Invited
The exchange-correlation potential in density-functional theory: exact asymptotic behavior and strategy for advanced approximations
Density functional theory (DFT) is nowadays the leading theoretical framework for quantum description of materials from first principles. The predictive power of DFT critically depends on an accurate approximation to the generally unknown exchange-correlation (xc) energy functional. Approximations to the xc functional can be and many times are constructed from first principles, by satisfying known properties of the exact functional. In this talk I focus on the behavior of the exact xc potential, vxc(r), and the exact xc energy-density-per-particle, exc(r) for very large r -- far away from a finite, many-electron system. Sereval aspects of the behavior of the aforementioned quantities are presented. First, it is shown that the asymptotic form of vxc(r) and exc(r) is independent: correct behavior of one does not guarantee the other. The relation between the two is via the xc hole response function, whose properties are discussed and its exact exchange part is analytically derived [1]. Furthermore, it is shown that the asymptotic behavior of vxc(r) is not a direct consequence of the infamous self-interaction problem in DFT [2]. These are two separate issues to be addressed in the design of xc approximations.
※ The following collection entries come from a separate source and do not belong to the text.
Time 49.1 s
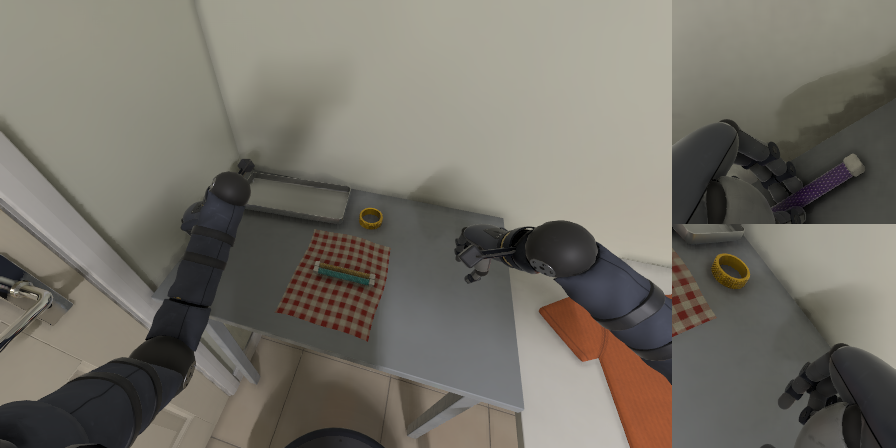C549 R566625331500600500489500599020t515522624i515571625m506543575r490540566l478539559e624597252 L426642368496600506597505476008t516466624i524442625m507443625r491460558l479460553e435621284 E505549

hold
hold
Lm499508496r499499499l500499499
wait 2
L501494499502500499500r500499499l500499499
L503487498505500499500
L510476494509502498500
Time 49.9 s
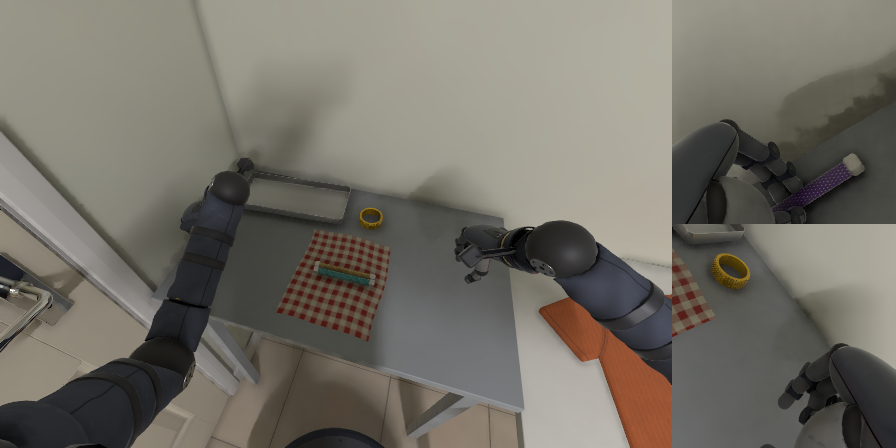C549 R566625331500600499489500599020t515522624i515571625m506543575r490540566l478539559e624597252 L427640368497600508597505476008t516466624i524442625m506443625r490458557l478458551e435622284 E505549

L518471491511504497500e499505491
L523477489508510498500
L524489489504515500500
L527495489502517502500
Second, the importance of reconstructing the sharp steps in the KS potential for an accurate prediction of the fundamental gap and the correct distribution of charge in complex systems is emphasized. The relationship between the derivative discontinuity and steps in stretched systems is exposed [3]. Third, the asymptotic behavior of the exact Pauli potential, an essential ingredient in orbital-free DFT, is presented [4]. Based on these findings, a strategy for development of advanced approximations for exchange and correlation with correct asymptotics is suggested.
[1] E. Kraisler, Isr. J. Chem., accepted. https://doi.org/10.26434/chemr
[2] T. Schmidt, E. Kraisler, L. Kronik and S. Kümmel, Phys. Chem. Chem. Phys. 16, 14357 (2014)
[3] M.J.P. Hodgson, E. Kraisler, A. Schild, E.K.U. Gross, J. Phys. Chem. Lett. 8 5974-5980 (2017)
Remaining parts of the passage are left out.